I rarely hear back from people after sending them our form letter. But, because the end of this woman’s letter was especially priceless,  I had to respond thusly:

I am sorry someone sent you something from our comedy site you found offensive. Yes, people have found things offensive on our site (such as: http://home.comcast.net/~czell/henderson.htm and http://home.comcast.net/~czell/sponge.htm and http://home.comcast.net/~czell/kittyp.htm and http://home.comcast.net/~czell/hhh.htm as you can see, this list can go on endlessly) and our response goes something like this: We didn’t force you to visit our site. We didn’t even know you were here. We were passed out drunk next to a handgun and dead hooker when you visited.

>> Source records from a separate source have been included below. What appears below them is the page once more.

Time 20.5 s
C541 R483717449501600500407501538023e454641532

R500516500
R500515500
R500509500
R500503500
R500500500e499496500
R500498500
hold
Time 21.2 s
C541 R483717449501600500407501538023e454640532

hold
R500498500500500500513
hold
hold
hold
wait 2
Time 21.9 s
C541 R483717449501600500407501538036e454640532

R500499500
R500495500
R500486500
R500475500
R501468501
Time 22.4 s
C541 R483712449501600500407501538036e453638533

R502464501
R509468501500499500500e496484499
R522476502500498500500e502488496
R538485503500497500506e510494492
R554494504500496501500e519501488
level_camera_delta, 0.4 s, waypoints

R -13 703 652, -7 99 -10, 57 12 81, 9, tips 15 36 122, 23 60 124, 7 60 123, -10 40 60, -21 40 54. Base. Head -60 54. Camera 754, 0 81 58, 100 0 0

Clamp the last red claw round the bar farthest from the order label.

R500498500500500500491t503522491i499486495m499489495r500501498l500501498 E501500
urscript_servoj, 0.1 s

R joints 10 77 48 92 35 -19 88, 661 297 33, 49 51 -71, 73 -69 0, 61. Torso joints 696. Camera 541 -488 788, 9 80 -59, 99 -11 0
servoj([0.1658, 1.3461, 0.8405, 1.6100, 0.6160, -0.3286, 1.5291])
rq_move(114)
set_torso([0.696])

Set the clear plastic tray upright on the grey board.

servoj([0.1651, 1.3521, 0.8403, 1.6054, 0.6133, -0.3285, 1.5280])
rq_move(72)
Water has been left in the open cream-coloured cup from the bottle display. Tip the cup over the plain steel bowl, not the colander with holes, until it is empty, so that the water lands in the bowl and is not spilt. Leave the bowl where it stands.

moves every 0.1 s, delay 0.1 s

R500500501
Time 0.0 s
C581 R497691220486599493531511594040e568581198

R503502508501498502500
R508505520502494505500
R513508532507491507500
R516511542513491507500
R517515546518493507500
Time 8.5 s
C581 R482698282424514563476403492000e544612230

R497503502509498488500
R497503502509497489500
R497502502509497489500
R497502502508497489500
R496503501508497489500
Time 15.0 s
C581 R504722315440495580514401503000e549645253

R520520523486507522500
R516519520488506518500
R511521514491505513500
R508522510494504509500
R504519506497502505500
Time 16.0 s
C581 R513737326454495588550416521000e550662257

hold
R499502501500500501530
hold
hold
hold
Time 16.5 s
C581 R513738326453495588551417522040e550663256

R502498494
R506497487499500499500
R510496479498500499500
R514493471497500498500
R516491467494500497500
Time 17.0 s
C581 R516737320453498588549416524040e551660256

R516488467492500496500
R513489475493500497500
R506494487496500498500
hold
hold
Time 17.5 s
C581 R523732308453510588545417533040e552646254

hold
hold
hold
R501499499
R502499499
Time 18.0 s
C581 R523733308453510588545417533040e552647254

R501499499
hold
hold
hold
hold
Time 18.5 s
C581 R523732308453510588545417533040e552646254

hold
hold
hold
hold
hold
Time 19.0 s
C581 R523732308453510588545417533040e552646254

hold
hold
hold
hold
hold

But, your complaint is new and fresh (I have a joke that begins with the word ‘unlike’ I will not use. Not because I’m a gentleman but because 1) I’d rather not hear back from you and 2) when I write this story everyone can make up their own joke. We’re interactive with our audience). Yes, I did put the Densa site onto the wonder that is the world wide web. But I have no responsibility if someone sends you a link, diploma, or STD. Only 2/3rds of those items are available through Bound & Gags.

If you’ve developed the third you should seek medical attention (although you are not a fan of our site we do have a doctor on staff who may be able to assist you: http://home.comcast.net/~czell/dralo.htm).

I can see the situation where someone would, anonymously it seems (or, being as bright as you say you are, you would have looked at the email address to uncover the culprit), send you a diploma. It is a possibility they had nefarious intent, but, in my experience as the Dean of Densa, it is mostly done because someone found it funny, thought you would also, so, as happens on the internet, sent it to you. As you can see, we’re not included in that equation at any time.

But maybe they got confused. Maybe they thought you were looking for a new job (http://home.comcast.net/~czell/moroncoapp.htm). Or a university to expand that ginormous brain of yours (http://home.comcast.net/~bundeschwager). Maybe they meant to try something more legal (http://home.comcast.net/~czell/legalstup.htm). Whatever they meant, I’m sure it would be in your best interest to chill out (http://home.comcast.net/~czell/stress.htm). After all, Bound & Gags is just in it for the comedy. If we insult you that’s just a bonus.

If you don’t find it funny, don’t laugh. If you think we’re assholes, don’t patronize us. If you are so offended by humor you had to write an insipid email, tell your friends all about it. Give them a chuckle today. But, trust me, you won’t be our first or most eloquent today.